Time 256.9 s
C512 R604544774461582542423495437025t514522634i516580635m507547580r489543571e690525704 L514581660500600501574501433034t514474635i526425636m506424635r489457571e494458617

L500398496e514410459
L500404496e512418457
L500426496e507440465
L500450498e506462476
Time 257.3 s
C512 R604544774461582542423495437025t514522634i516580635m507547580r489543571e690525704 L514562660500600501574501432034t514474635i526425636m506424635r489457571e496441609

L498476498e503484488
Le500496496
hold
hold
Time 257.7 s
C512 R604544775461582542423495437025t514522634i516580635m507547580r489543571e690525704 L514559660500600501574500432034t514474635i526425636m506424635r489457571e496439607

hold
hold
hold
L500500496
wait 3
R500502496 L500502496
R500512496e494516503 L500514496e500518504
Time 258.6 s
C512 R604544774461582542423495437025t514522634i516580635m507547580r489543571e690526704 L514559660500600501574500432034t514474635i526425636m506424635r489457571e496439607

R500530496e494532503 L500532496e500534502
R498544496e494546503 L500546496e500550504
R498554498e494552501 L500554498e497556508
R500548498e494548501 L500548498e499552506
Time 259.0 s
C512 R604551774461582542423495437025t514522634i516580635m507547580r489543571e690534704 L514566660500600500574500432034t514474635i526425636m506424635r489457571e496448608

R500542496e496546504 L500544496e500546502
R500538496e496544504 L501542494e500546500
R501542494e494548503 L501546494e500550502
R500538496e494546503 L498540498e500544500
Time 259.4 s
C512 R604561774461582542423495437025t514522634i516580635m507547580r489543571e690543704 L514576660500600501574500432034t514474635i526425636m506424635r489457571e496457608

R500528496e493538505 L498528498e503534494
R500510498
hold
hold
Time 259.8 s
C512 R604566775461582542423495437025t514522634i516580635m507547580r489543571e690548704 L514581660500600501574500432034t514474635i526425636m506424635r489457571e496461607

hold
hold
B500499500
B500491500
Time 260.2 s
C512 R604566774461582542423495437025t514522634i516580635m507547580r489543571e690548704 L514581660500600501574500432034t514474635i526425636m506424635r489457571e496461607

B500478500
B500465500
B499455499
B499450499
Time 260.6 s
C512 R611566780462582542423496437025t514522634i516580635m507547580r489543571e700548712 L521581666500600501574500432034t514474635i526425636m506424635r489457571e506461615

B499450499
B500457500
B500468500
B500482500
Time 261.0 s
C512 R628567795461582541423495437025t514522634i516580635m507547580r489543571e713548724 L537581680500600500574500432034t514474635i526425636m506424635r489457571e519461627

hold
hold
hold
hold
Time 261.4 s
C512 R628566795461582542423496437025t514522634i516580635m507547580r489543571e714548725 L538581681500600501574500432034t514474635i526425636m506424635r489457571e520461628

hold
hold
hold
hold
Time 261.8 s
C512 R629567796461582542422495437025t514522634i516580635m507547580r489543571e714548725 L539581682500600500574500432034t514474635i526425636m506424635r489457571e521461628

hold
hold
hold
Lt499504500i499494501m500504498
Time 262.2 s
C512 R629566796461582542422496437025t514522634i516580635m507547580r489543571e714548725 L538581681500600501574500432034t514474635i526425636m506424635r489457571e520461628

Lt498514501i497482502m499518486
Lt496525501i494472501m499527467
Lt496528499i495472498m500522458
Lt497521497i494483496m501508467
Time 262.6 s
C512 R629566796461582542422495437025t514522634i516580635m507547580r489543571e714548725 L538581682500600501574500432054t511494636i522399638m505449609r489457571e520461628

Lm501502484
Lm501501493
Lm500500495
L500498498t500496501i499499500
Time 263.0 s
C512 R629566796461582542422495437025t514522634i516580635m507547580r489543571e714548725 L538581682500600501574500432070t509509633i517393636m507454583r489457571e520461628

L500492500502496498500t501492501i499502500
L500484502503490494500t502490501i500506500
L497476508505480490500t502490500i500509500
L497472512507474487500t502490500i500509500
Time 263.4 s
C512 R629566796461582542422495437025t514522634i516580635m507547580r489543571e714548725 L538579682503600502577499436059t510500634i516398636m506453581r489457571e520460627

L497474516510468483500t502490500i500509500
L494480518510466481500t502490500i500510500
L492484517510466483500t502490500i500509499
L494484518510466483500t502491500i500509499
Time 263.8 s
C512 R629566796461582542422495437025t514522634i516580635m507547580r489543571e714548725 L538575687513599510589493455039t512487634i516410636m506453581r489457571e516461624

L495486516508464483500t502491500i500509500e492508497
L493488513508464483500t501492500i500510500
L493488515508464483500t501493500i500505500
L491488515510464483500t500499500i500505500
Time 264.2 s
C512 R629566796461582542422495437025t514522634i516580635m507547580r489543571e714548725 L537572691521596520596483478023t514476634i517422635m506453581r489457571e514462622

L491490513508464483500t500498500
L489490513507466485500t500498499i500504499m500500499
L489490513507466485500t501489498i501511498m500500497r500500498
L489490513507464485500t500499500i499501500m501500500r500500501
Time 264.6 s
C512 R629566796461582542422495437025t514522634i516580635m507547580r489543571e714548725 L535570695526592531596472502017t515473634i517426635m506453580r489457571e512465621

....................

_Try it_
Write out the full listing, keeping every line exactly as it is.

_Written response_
Time 256.9 s
C512 R604544774461582542423495437025t514522634i516580635m507547580r489543571e690525704 L514581660500600501574501433034t514474635i526425636m506424635r489457571e494458617

L500398496e514410459
L500404496e512418457
L500426496e507440465
L500450498e506462476
Time 257.3 s
C512 R604544774461582542423495437025t514522634i516580635m507547580r489543571e690525704 L514562660500600501574501432034t514474635i526425636m506424635r489457571e496441609

L498476498e503484488
Le500496496
hold
hold
Time 257.7 s
C512 R604544775461582542423495437025t514522634i516580635m507547580r489543571e690525704 L514559660500600501574500432034t514474635i526425636m506424635r489457571e496439607

hold
hold
hold
L500500496
wait 3
R500502496 L500502496
R500512496e494516503 L500514496e500518504
Time 258.6 s
C512 R604544774461582542423495437025t514522634i516580635m507547580r489543571e690526704 L514559660500600501574500432034t514474635i526425636m506424635r489457571e496439607

R500530496e494532503 L500532496e500534502
R498544496e494546503 L500546496e500550504
R498554498e494552501 L500554498e497556508
R500548498e494548501 L500548498e499552506
Time 259.0 s
C512 R604551774461582542423495437025t514522634i516580635m507547580r489543571e690534704 L514566660500600500574500432034t514474635i526425636m506424635r489457571e496448608

R500542496e496546504 L500544496e500546502
R500538496e496544504 L501542494e500546500
R501542494e494548503 L501546494e500550502
R500538496e494546503 L498540498e500544500
Time 259.4 s
C512 R604561774461582542423495437025t514522634i516580635m507547580r489543571e690543704 L514576660500600501574500432034t514474635i526425636m506424635r489457571e496457608

R500528496e493538505 L498528498e503534494
R500510498
hold
hold
Time 259.8 s
C512 R604566775461582542423495437025t514522634i516580635m507547580r489543571e690548704 L514581660500600501574500432034t514474635i526425636m506424635r489457571e496461607

hold
hold
B500499500
B500491500
Time 260.2 s
C512 R604566774461582542423495437025t514522634i516580635m507547580r489543571e690548704 L514581660500600501574500432034t514474635i526425636m506424635r489457571e496461607

B500478500
B500465500
B499455499
B499450499
Time 260.6 s
C512 R611566780462582542423496437025t514522634i516580635m507547580r489543571e700548712 L521581666500600501574500432034t514474635i526425636m506424635r489457571e506461615

B499450499
B500457500
B500468500
B500482500
Time 261.0 s
C512 R628567795461582541423495437025t514522634i516580635m507547580r489543571e713548724 L537581680500600500574500432034t514474635i526425636m506424635r489457571e519461627

hold
hold
hold
hold
Time 261.4 s
C512 R628566795461582542423496437025t514522634i516580635m507547580r489543571e714548725 L538581681500600501574500432034t514474635i526425636m506424635r489457571e520461628

hold
hold
hold
hold
Time 261.8 s
C512 R629567796461582542422495437025t514522634i516580635m507547580r489543571e714548725 L539581682500600500574500432034t514474635i526425636m506424635r489457571e521461628

hold
hold
hold
Lt499504500i499494501m500504498
Time 262.2 s
C512 R629566796461582542422496437025t514522634i516580635m507547580r489543571e714548725 L538581681500600501574500432034t514474635i526425636m506424635r489457571e520461628

Lt498514501i497482502m499518486
Lt496525501i494472501m499527467
Lt496528499i495472498m500522458
Lt497521497i494483496m501508467
Time 262.6 s
C512 R629566796461582542422495437025t514522634i516580635m507547580r489543571e714548725 L538581682500600501574500432054t511494636i522399638m505449609r489457571e520461628

Lm501502484
Lm501501493
Lm500500495
L500498498t500496501i499499500
Time 263.0 s
C512 R629566796461582542422495437025t514522634i516580635m507547580r489543571e714548725 L538581682500600501574500432070t509509633i517393636m507454583r489457571e520461628

L500492500502496498500t501492501i499502500
L500484502503490494500t502490501i500506500
L497476508505480490500t502490500i500509500
L497472512507474487500t502490500i500509500
Time 263.4 s
C512 R629566796461582542422495437025t514522634i516580635m507547580r489543571e714548725 L538579682503600502577499436059t510500634i516398636m506453581r489457571e520460627

L497474516510468483500t502490500i500509500
L494480518510466481500t502490500i500510500
L492484517510466483500t502490500i500509499
L494484518510466483500t502491500i500509499
Time 263.8 s
C512 R629566796461582542422495437025t514522634i516580635m507547580r489543571e714548725 L538575687513599510589493455039t512487634i516410636m506453581r489457571e516461624

L495486516508464483500t502491500i500509500e492508497
L493488513508464483500t501492500i500510500
L493488515508464483500t501493500i500505500
L491488515510464483500t500499500i500505500
Time 264.2 s
C512 R629566796461582542422495437025t514522634i516580635m507547580r489543571e714548725 L537572691521596520596483478023t514476634i517422635m506453581r489457571e514462622

L491490513508464483500t500498500
L489490513507466485500t500498499i500504499m500500499
L489490513507466485500t501489498i501511498m500500497r500500498
L489490513507464485500t500499500i499501500m501500500r500500501
Time 264.6 s
C512 R629566796461582542422495437025t514522634i516580635m507547580r489543571e714548725 L535570695526592531596472502017t515473634i517426635m506453580r489457571e512465621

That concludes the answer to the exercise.